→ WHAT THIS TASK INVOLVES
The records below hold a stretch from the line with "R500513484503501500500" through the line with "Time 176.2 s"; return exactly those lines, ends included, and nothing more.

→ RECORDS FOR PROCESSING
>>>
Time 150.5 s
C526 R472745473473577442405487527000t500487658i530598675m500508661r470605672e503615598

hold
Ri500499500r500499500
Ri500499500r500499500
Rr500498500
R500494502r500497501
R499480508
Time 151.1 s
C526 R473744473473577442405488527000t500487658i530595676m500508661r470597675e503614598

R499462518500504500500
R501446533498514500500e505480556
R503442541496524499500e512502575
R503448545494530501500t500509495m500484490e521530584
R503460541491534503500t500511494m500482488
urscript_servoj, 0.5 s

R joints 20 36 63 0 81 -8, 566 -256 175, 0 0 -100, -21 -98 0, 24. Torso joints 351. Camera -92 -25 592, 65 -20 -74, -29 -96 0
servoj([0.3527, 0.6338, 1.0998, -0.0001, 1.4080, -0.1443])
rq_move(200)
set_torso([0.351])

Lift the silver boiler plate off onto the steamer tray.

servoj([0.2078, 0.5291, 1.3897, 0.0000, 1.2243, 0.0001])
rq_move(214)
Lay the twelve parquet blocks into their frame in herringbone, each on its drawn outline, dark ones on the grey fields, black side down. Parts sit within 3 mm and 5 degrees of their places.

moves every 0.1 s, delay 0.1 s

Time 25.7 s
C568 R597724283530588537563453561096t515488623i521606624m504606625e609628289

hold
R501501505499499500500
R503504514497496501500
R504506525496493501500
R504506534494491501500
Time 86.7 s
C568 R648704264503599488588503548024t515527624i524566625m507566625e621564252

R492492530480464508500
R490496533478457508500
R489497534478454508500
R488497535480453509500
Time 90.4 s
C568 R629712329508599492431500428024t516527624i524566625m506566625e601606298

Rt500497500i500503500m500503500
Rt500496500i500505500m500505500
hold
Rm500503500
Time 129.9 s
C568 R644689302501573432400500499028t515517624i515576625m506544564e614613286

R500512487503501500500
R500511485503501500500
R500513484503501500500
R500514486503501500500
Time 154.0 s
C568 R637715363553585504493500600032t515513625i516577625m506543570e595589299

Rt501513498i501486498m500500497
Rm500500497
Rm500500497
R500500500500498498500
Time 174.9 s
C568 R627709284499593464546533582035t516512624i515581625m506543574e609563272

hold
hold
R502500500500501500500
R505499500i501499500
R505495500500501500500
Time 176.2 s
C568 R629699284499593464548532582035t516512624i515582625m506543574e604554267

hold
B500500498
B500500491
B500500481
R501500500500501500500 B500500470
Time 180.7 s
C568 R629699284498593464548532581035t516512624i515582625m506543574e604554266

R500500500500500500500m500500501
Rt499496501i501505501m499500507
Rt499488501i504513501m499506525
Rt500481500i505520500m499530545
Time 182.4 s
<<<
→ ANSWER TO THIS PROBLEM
R500513484503501500500
R500514486503501500500
Time 154.0 s
C568 R637715363553585504493500600032t515513625i516577625m506543570e595589299

Rt501513498i501486498m500500497
Rm500500497
Rm500500497
R500500500500498498500
Time 174.9 s
C568 R627709284499593464546533582035t516512624i515581625m506543574e609563272

hold
hold
R502500500500501500500
R505499500i501499500
R505495500500501500500
Time 176.2 s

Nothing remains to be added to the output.